Within these interactions, students can take on the roles of both teacher and learner. For the sake of consistency, we will use the term 'students' to refer to those enrolled in medicine and health sciences who participate in peer learning, 'professors' to denote those who provide professional instruction, 'teachers' for students taking on the role of instructor, and 'learners' for those acquiring knowledge. Additionally, the terms mentor-apprentice or tutor-tutee may also apply in certain contexts.

How It Works

The PAL strategy is widely used and recognized for its effectiveness in the learning process. According to Guraya and Abdalla (2020), its popularity can be explained by two theories: social constructivism and cognitive learning. The first theory suggests that students feel more comfortable interacting with their peers than with their teachers, making it easier for them to seek help. The second theory proposes that the similarity in knowledge level among peers can enhance the understanding of students' learning needs. As shown in Figure 1, Loda et al. (2019) describe these factors as 'social congruence' and 'cognitive congruence', respectively, and argue that both are key elements for the success of peer teaching.

Figure 1.

The convergence of the cognitive congruence and social congruence theories explains the success and popularity of peer assisted learning among medical and other health-science students

(Loda et al., 2019)


Despite its widespread recognition, accurately defining the scope of PAL remains a challenge, mainly due to the growing interest and research in this field, leading to a multitude of terms and definitions describing its various manifestations. To promote consistency in the literature and ease program implementation, research, and inter-institutional communication, Olaussen et al. (2016) proposed a comprehensive classification system. It considers the academic relationship among participating students (or professionals) and the teacher-student ratio or proportion.

The relationship among students refers to the academic year or level they are currently in. When students are from the same academic year and program or have the same amount of experience, it is considered a relationship between 'peers.' A relationship is classified as 'close peers' or 'near peers' when teachers and students are separated by at least one academic year or belong to different programs or majors. Additionally, the teacher-student ratio categorizes peer teaching into three types: mentoring, tutoring, and didactic. Programs are classified as mentoring when the ratio of teachers to students is 1:1 or 1:2 (creating a microenvironment), tutorial when there is one teacher for every 3 to 10 students, and didactic when the ratio exceeds 1:10 (Table 1).

Key Terms in this Chapter

Didactic: Teacher-centered method of instruction to deliver lessons of factual information.

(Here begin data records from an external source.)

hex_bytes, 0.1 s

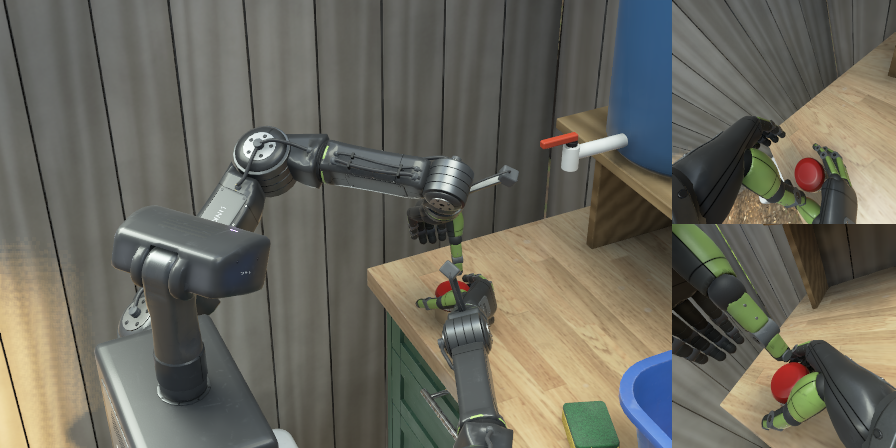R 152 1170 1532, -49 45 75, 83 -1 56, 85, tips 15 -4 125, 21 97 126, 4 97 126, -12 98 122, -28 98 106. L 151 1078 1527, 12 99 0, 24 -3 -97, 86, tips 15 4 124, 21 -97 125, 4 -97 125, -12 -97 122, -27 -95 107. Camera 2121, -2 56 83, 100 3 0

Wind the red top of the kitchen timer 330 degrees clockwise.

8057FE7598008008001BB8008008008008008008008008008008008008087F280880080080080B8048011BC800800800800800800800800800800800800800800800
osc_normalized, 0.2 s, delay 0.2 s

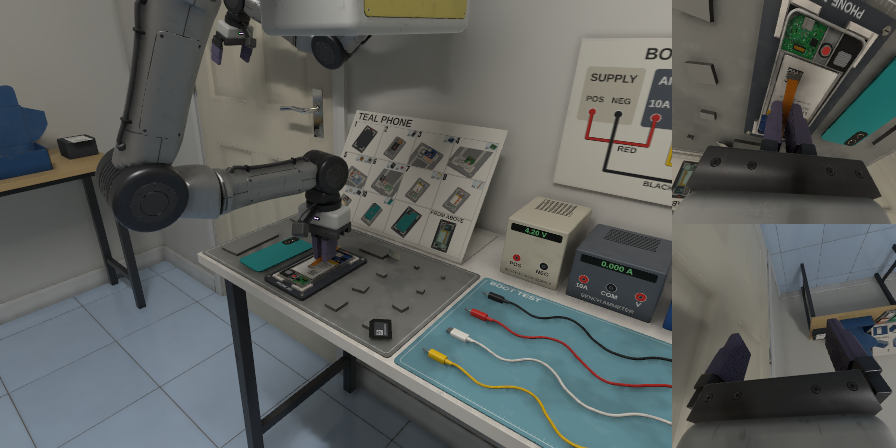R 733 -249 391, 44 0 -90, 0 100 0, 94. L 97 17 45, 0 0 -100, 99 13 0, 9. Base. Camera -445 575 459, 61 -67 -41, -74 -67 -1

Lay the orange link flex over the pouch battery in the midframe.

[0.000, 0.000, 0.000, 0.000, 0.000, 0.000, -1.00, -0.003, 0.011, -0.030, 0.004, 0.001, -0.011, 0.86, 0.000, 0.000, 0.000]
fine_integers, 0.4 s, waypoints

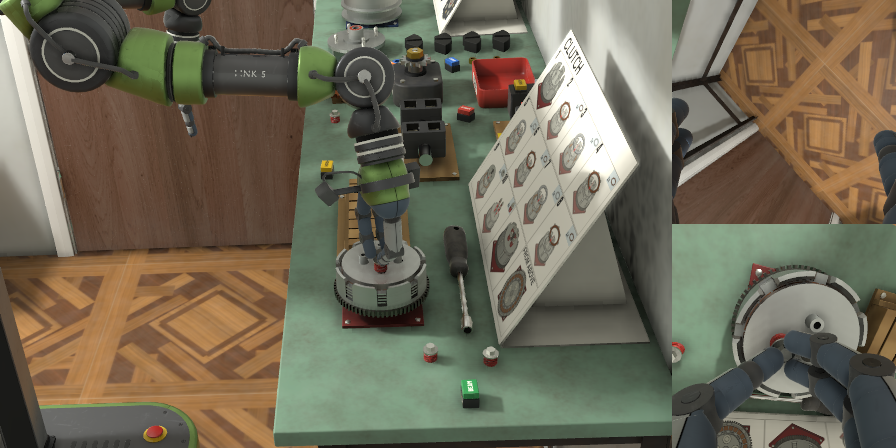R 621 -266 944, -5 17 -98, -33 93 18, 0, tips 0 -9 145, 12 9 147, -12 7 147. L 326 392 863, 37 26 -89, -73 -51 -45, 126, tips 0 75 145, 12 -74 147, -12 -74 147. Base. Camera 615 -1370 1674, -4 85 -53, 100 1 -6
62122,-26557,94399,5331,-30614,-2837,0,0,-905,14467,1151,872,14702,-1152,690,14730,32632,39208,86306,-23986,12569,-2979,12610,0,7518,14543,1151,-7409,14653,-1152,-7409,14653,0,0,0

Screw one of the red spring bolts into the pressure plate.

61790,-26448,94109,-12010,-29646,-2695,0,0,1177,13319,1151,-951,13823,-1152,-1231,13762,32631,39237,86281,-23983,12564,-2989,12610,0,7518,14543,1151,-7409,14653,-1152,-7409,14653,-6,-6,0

Student: Person who is learning at a college or university.

Active Learning: Approach that involves actively engaging students in their learning.

Peer: Person who is in the same age group, social position or has the same abilities as other.

Teacher: Student who is helping other students learn.

Faculty/Professor: Teaching staff of a university or college.

Mentoring: To provide academic assistance with a specific subject.

Peer-Assisted Learning: Strategy in which students from similar backgrounds help each other learn.

Tutoring: To provide feedback, advice, and guidance for a small group.

Passive Learning: Approach where all the teaching is provided by the professor and absorbed by the student.